Urban Leopards Can Save Lives By Eating Feral Dogs

Having a leopard as a neighbor has risks, but it may also reduce rabies risk.

Having a leopard in the neighborhood may seem a terrifying prospect, but the reality is that large predator may save your life.

A new study published in the journal Frontiers in Ecology and the Environment suggests that leopards in Mumbai, the world’s sixth most-populated city, may save human lives by feeding on feral dogs. Feral dogs are a major health issue in India, where they are the leading cause of rabies deaths.

The study was led by researchers from the University of Queensland School of Earth and Environmental Sciences.

Sanjay Gandhi National Park, with a population of 35 leopards, has the densest population of these big cats in the world. The park is also in the middle of the burgeoning city of Mumbai, with more than 20 million people. Approximately 350,000 people, many of them in poverty, live all along the periphery of the small national park. Leopards can be seen strolling the city streets, and hunting in parking garages.

“While leopards are often in conflict with people over livestock like cattle and sheep and are frequently persecuted throughout their range, we show that these unique predators can also be beneficial to human society,” says Christopher O’Bryan, one of the joint lead authors on the study, and a PhD student at the University of Queensland.

That’s because 40 percent of the average leopard’s diet consists of feral or stray dogs, the researchers found. The density of feral dogs in and around the national park is an average of 17 dogs per square kilometer compared to other parts of Mumbai away from the park boundary that can have upwards of 680 dogs per square kilometer.
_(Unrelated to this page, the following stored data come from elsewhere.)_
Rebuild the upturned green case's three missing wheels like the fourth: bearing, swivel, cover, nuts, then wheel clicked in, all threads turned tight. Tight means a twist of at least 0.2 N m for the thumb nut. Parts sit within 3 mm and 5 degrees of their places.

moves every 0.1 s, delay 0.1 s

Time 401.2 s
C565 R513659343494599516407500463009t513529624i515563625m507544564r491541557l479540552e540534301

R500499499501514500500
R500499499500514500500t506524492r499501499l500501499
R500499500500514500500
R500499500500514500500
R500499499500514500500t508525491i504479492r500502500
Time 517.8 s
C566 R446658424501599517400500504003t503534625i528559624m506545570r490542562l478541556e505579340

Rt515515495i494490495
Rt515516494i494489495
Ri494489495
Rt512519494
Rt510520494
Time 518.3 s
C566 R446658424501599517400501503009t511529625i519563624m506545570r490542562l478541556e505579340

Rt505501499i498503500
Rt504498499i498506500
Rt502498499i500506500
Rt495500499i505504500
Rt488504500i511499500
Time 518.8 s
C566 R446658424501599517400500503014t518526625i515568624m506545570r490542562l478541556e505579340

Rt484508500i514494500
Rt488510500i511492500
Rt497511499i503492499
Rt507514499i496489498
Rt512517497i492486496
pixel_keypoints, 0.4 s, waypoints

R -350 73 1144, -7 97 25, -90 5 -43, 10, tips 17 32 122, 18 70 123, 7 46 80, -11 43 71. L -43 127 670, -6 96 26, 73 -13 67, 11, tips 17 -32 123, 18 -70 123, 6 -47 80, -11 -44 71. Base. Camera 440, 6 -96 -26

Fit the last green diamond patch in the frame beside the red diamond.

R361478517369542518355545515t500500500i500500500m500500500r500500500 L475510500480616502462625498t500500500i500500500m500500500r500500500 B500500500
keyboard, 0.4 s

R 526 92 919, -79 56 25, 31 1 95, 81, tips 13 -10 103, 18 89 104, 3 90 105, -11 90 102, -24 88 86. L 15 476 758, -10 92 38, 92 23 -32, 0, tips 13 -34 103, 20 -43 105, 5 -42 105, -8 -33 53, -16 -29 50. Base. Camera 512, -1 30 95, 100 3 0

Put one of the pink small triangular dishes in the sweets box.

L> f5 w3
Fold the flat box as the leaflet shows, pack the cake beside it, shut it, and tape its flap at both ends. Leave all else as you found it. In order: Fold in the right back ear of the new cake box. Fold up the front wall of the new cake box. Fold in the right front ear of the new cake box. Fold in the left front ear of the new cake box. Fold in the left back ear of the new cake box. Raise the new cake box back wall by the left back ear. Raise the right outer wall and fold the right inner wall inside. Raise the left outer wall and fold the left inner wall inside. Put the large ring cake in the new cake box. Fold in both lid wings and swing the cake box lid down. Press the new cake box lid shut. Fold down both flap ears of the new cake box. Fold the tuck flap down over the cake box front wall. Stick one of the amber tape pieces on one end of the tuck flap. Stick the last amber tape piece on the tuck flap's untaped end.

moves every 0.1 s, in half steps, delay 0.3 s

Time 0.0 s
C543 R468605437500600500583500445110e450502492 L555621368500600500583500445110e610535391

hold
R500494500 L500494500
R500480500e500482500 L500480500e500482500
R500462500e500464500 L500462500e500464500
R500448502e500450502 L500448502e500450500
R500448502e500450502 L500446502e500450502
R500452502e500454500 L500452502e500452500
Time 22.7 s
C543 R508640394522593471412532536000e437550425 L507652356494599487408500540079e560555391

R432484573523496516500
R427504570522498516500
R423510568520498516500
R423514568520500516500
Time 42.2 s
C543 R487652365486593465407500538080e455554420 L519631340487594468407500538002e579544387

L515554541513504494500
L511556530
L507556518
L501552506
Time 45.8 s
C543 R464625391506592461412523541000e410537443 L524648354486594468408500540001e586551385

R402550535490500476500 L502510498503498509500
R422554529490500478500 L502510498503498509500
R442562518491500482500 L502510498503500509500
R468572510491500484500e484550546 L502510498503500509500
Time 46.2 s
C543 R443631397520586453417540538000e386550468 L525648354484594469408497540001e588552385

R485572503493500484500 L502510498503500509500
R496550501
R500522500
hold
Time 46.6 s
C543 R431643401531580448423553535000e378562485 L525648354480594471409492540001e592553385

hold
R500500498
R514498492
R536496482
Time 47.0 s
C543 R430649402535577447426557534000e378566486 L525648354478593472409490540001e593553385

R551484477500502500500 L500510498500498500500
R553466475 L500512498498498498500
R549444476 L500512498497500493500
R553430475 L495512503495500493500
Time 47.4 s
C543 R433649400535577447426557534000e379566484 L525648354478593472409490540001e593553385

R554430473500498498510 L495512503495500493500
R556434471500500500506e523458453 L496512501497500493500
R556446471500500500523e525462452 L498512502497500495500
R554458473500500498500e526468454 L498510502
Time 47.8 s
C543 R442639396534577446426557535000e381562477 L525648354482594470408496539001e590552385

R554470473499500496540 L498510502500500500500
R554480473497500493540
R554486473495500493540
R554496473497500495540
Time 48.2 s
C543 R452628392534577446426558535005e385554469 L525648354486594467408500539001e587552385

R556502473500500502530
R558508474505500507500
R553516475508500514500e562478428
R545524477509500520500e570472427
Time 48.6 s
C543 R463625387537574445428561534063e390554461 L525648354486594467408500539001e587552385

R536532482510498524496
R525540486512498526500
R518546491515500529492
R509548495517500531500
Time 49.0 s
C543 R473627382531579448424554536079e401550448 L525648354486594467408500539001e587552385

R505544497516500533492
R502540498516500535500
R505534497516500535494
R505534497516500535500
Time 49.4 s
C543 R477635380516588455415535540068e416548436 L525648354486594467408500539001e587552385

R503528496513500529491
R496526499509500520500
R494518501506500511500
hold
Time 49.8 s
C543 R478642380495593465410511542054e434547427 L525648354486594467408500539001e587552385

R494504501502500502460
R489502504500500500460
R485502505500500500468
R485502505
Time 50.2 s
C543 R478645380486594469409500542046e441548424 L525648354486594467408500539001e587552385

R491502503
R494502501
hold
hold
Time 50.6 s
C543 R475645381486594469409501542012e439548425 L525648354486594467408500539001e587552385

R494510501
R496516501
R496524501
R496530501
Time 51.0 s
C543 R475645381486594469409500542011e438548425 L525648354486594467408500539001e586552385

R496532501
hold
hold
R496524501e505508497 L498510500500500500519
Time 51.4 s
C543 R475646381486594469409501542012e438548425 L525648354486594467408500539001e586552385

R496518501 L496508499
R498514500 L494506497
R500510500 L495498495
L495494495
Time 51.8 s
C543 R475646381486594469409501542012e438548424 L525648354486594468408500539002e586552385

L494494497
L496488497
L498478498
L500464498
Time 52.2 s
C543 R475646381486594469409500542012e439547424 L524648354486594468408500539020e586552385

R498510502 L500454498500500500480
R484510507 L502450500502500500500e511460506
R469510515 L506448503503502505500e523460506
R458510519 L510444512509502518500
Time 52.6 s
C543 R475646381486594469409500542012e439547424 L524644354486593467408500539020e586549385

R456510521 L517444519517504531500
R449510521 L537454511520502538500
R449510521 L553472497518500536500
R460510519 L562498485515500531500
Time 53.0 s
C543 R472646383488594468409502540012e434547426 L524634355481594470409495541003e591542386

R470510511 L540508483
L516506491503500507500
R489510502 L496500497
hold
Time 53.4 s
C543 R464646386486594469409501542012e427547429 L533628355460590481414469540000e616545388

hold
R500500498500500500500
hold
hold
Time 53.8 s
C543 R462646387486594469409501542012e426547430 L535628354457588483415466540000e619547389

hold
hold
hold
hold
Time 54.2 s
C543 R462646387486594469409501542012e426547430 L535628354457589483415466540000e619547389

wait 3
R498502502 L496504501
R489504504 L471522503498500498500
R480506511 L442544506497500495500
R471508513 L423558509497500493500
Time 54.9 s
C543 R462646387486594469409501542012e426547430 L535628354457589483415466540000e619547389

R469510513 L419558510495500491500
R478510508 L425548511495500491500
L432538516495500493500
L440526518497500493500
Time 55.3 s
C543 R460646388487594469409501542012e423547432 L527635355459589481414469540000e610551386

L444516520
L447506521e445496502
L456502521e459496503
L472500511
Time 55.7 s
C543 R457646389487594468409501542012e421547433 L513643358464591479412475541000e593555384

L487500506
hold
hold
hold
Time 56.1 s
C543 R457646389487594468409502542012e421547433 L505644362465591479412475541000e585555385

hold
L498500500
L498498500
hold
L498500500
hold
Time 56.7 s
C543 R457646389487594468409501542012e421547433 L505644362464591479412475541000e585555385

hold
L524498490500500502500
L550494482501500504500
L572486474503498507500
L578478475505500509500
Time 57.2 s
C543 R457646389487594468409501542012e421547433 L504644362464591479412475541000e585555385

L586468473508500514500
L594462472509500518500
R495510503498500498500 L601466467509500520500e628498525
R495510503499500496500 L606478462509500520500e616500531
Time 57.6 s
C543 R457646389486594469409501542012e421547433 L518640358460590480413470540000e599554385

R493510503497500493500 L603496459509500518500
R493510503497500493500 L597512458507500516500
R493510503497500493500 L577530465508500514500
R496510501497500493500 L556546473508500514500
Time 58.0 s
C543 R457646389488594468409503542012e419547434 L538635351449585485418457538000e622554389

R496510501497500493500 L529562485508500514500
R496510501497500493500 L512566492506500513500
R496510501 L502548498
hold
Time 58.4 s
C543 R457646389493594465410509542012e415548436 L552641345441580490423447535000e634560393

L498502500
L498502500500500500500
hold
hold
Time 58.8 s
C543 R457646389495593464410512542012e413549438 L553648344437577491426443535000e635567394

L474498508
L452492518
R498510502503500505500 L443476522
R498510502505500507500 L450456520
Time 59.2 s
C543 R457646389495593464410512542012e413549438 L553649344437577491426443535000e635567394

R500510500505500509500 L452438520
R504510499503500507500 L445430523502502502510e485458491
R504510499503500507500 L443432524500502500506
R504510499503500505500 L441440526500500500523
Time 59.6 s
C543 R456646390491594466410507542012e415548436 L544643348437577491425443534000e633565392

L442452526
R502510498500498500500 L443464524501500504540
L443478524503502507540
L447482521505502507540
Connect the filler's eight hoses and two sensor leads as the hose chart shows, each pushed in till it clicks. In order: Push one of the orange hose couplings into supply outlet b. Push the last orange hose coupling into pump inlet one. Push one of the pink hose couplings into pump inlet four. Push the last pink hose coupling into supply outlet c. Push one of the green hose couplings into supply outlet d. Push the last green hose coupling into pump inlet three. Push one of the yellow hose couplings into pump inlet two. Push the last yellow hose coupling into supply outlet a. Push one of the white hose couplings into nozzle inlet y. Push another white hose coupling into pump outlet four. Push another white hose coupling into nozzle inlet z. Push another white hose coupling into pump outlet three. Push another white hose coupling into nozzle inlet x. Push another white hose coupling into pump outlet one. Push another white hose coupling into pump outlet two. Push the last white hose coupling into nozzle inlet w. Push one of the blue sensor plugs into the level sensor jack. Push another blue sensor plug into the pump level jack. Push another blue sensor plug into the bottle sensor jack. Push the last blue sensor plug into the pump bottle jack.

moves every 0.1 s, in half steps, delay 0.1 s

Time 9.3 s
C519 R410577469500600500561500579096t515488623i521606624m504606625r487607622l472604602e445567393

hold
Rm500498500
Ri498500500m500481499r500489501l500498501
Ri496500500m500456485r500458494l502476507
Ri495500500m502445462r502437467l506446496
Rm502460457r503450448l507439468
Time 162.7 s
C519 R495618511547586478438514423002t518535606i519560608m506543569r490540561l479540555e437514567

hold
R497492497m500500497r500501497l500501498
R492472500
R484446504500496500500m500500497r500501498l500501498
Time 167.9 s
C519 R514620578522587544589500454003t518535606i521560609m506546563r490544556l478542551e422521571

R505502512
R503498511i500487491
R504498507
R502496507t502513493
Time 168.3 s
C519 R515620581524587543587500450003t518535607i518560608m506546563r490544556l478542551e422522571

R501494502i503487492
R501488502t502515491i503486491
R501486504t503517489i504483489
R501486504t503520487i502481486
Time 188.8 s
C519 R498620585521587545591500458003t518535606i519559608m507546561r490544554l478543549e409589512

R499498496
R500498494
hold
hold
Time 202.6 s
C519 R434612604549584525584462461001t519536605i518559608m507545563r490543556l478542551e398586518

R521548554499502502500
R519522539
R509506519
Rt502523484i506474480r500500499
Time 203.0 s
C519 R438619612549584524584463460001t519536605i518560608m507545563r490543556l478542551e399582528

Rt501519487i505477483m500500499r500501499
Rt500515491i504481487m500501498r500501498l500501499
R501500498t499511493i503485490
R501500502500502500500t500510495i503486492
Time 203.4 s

Feral dogs in Mumbai. Photo © Steve Winter/National Geographic

India’s rising feral dog population causes a major health crisis in the country. While exact population figures are difficult to verify, many sources estimate 30 million stray dogs live in India. Approximately 20,000 people per year die of rabies, most of them due to dog bites.

The study found that the small population of leopards “may consume about 1,500 dogs per year, saving around 1,000 bite incidents and 90 potential rabies cases.” The presence of leopards was also estimated to save $18,000 in dog management costs.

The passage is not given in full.